Urban areas spatially aggregate people, buildings, infrastructures, capital and economic activities, which generate a high pressure on resources and imply relevant social, environmental and economic challenges. The concept of “smart cities” has emerged over time to identify urban areas where digital technologies are deployed on a wide scale in order to manage urban infrastructures. Several definitions of “smart cities” are available in literature (Neirotti et al., 2014). While many of them attribute to Information and Communication Technologies (ICT) the capacity to increase the efficiency of several city services, others emphasize the role of human, social and institutional capital (Lim et al., 2019). The concept has evolved over time from a “digital”, to an “entrepreneurial” and more recently to a “sustainable” city vision (Martin et al., 2018).

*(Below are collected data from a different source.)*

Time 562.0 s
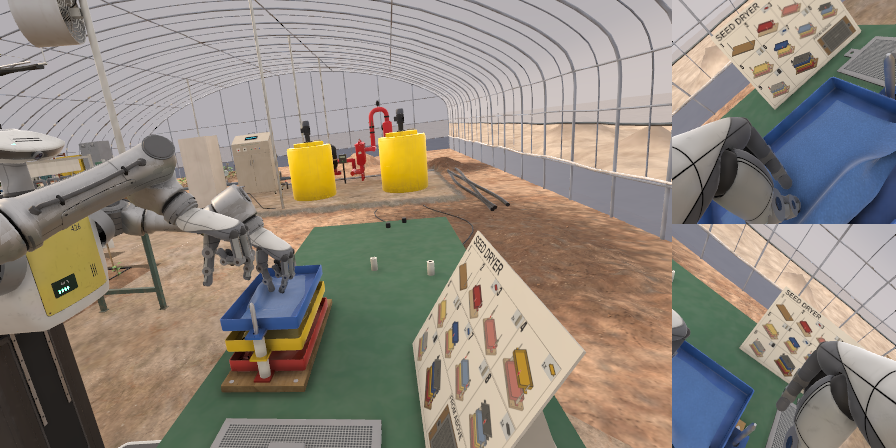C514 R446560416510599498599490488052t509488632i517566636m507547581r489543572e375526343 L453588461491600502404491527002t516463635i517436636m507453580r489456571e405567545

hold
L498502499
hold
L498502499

Compared to a technological-oriented vision, the sustainability-oriented perspective adopts a broader meaning of smart city, where integration between environmental, economic and social aspects on one side and digital innovation on the other side are key elements. Many authors highlight the potential contribution of smart cities to solve urban sustainability challenges, and call upon the need to consider all the relevant dimensions in defining and analysing smart cities (Caragliu et al., 2009). While most literature emphasizes the positive impacts of a smart transition, a few studies also report the negative impacts associated, such as those related to polarization, digital divide, inequality, privacy and democracy issues (Lim et al., 2019).

The availability of adequate resources to invest in smart city solutions conditions local governments’ policies and measures. A substantial part of smart city projects is supported by public funding, while private investors’ role is still limited. This is due to many factors. The most innovative smart solutions are perceived as too risky by investors. Smart solutions often require large investments. Also, many smart solutions have a low profitability but are able to deliver high socio-economic value, which is difficult to monetize (European Commission, 2013).

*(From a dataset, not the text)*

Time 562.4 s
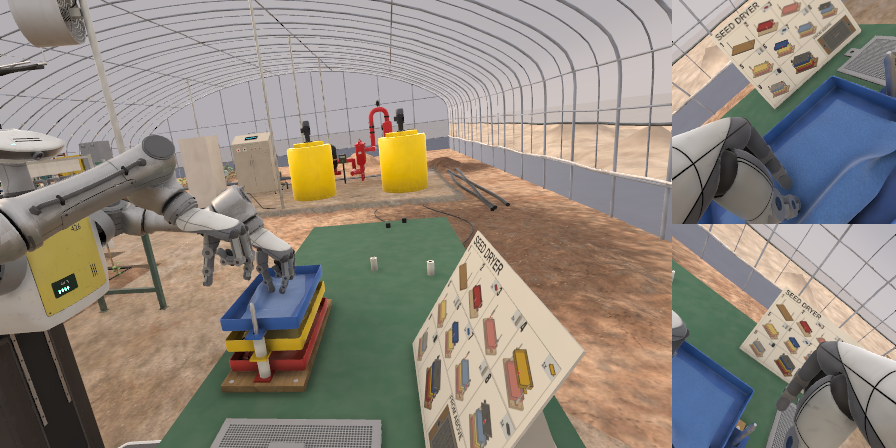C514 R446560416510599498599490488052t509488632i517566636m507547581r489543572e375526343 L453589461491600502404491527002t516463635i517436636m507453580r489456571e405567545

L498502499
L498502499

The concept of “smart city business model” is increasingly used to describe the funding, revenue and value creation model of smart city solutions. However, there is no agreed definition of what a smart city business model is and also a comprehensive categorization of such models is currently lacking. Scientific literature has identified “archetypes” of business models oriented towards sustainability mainly in the corporate world. An archetype can be intended as a general model which is representative of a set of mechanisms that enable innovation, generating benefits to society and the environment (Bocken et al., 2014). Developing a common understanding and categorization of the main business models oriented to smart and sustainable development can be useful to different stakeholders, including urban policy makers, city managers, business developers, practitioners and researchers. It can provide a set of possible models to be replicated and adapted to a specific context.

This paper aims to identify the main archetypes of smart city business models in three sectors (energy, mobility, ICT), through an in-depth analysis of three city case studies: Valencia, Dresden and Antalya, involved as lighthouse cities in the Horizon 2020 EU-project “MAtchUP”1. MAtchUP is an EU-funded Smart City project where partner cities are testing smart solutions and urban planning approaches to reshape their social, economic and environmental models, with the goal to promote social inclusion, liveability and prosperity for their citizens. Smart solutions analysed in the paper include individual technologies and bundles of integrated technologies, which together are able to generate different types of private and public value.

This paper also aims to investigate the factors and barriers that facilitate or hinder the implementation of smart city business models. There are many factors that affect the design of a smart city business model. These include political-administrative, economic-financial, social-behavioural and technological factors.